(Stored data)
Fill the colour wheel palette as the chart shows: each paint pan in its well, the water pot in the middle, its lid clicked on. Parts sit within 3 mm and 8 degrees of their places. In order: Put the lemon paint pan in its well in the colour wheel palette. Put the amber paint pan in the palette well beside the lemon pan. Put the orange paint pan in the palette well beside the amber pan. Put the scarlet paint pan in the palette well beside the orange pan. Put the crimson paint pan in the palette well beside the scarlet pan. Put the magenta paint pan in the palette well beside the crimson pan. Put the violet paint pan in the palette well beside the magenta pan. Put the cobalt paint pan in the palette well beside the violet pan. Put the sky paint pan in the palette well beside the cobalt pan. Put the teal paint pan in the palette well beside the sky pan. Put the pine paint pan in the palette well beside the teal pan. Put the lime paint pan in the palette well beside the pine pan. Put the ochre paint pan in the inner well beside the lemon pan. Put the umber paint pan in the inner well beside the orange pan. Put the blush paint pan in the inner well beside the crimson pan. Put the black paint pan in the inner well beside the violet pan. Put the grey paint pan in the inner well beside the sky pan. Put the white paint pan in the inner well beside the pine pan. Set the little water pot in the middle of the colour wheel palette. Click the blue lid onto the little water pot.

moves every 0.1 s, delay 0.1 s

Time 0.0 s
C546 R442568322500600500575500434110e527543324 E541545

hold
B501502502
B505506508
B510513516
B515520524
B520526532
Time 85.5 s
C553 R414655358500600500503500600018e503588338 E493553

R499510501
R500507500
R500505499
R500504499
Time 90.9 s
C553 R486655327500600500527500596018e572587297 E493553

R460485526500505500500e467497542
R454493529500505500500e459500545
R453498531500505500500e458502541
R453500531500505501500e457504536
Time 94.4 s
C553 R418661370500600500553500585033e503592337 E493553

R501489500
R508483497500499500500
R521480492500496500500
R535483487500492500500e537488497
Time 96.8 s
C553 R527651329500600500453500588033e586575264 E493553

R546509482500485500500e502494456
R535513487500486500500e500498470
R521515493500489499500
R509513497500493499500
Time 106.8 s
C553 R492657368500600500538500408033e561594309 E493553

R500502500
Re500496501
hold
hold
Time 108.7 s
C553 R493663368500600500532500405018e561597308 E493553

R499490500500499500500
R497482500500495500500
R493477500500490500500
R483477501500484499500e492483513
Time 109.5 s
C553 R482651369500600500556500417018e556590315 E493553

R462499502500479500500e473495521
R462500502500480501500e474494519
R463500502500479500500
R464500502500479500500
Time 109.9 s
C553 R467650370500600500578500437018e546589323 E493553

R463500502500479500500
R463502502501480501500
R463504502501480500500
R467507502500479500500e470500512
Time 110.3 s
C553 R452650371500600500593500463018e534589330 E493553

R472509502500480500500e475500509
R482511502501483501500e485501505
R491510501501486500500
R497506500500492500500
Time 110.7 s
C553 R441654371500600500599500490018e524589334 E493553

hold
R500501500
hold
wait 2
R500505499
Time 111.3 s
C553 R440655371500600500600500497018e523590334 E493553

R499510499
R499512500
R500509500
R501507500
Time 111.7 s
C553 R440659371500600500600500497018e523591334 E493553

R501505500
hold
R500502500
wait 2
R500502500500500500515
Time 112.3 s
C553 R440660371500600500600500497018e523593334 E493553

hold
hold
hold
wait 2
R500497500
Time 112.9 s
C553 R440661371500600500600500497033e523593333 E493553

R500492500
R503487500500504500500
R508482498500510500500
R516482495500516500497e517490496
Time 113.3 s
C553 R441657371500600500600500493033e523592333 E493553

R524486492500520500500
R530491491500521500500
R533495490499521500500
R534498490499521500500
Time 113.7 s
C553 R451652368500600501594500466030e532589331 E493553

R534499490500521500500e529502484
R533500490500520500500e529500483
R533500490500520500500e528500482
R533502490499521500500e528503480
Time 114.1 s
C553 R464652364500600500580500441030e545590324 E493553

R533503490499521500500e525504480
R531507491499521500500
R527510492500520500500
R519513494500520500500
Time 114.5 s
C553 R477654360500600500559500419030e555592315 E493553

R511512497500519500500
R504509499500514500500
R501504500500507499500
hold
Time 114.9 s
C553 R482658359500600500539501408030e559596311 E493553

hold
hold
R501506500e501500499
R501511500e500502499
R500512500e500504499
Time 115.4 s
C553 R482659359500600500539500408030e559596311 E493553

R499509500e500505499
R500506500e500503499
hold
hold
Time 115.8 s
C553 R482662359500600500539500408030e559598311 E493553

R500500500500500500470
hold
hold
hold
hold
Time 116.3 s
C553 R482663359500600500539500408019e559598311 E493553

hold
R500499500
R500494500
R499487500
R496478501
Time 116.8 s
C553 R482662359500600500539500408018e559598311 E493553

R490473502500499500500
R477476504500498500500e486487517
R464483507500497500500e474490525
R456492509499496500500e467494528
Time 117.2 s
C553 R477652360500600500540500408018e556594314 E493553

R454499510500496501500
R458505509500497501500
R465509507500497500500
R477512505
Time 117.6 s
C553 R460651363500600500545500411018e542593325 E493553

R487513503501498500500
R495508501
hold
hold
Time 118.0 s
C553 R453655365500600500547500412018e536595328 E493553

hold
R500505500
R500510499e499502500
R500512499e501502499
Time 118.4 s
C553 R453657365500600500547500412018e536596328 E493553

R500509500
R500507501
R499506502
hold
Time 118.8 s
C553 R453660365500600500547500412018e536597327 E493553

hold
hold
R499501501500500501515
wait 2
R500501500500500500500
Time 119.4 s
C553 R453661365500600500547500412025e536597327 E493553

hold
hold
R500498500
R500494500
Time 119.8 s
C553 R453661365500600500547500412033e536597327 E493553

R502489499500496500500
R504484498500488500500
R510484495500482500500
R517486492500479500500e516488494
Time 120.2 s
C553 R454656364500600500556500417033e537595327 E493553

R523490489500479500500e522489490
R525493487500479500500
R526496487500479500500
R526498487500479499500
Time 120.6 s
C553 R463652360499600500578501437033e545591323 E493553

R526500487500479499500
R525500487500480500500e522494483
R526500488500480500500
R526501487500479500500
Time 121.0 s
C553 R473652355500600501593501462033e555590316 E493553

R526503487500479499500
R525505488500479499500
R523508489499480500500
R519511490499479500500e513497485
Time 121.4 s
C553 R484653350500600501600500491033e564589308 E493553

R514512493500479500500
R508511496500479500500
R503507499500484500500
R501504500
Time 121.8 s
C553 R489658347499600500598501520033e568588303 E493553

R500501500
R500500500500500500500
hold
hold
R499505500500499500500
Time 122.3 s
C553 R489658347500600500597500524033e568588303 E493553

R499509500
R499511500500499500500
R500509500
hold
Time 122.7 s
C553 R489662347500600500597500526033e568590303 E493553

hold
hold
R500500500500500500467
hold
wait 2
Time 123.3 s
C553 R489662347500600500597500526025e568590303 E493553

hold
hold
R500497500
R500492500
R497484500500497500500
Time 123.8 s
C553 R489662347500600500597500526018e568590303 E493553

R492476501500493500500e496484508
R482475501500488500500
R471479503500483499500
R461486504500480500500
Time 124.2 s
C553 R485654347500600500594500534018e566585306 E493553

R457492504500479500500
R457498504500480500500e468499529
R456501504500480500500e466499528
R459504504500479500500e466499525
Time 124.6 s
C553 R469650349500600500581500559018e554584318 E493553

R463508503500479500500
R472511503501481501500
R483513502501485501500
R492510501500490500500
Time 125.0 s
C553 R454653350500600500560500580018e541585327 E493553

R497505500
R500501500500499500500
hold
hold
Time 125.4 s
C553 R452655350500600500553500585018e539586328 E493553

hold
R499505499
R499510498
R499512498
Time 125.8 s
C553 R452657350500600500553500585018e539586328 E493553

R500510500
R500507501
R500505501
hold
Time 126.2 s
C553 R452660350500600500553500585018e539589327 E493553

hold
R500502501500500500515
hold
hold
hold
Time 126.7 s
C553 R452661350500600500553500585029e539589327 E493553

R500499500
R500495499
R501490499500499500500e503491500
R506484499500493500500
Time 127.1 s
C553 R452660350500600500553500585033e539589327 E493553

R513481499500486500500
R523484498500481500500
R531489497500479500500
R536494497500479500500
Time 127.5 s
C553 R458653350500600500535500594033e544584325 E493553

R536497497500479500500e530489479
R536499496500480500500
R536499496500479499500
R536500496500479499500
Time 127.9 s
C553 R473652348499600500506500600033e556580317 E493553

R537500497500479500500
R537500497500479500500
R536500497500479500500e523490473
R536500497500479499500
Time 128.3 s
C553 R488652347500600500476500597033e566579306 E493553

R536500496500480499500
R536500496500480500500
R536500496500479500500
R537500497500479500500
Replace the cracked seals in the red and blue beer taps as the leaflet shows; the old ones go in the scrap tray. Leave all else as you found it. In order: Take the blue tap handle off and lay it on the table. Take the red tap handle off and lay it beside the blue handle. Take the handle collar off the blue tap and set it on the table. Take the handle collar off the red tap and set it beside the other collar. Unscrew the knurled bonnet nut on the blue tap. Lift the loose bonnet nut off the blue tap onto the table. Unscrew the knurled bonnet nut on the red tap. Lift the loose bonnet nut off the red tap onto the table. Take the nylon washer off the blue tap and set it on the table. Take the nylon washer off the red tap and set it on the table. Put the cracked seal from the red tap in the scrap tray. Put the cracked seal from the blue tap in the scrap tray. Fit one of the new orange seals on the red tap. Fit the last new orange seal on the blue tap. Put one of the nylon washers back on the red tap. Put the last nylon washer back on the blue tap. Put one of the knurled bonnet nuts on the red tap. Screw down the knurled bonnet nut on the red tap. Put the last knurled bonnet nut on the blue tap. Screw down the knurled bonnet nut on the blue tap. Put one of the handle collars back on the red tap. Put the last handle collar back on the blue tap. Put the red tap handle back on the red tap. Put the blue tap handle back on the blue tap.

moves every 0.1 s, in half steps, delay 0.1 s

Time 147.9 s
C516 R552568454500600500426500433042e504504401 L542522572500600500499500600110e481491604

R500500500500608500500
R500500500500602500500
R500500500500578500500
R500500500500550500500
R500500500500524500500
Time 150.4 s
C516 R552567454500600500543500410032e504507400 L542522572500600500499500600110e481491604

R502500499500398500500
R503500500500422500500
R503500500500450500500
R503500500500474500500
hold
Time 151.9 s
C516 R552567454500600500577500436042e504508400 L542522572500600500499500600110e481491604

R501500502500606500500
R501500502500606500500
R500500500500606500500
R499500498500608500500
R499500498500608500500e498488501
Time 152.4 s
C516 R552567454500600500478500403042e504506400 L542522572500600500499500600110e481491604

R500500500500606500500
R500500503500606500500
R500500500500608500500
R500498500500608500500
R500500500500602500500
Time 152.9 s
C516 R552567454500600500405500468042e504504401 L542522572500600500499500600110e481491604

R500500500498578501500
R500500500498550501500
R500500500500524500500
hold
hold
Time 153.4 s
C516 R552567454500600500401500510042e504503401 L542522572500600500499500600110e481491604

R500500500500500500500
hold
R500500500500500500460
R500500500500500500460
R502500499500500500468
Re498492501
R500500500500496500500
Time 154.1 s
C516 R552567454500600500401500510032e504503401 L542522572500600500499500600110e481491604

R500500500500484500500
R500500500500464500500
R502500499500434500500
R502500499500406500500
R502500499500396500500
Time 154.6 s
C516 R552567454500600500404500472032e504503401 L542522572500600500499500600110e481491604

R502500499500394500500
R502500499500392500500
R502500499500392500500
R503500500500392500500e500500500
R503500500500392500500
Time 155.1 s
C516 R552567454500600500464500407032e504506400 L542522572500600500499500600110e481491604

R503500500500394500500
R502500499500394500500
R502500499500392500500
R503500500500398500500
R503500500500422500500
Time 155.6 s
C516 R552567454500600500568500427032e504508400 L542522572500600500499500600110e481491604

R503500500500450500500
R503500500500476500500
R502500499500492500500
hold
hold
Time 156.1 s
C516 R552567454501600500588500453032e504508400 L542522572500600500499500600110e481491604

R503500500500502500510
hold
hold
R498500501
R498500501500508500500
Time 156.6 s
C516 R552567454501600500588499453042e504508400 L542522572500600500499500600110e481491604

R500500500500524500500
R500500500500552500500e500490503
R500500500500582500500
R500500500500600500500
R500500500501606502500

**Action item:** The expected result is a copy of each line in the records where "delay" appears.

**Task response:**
moves every 0.1 s, delay 0.1 s
moves every 0.1 s, in half steps, delay 0.1 s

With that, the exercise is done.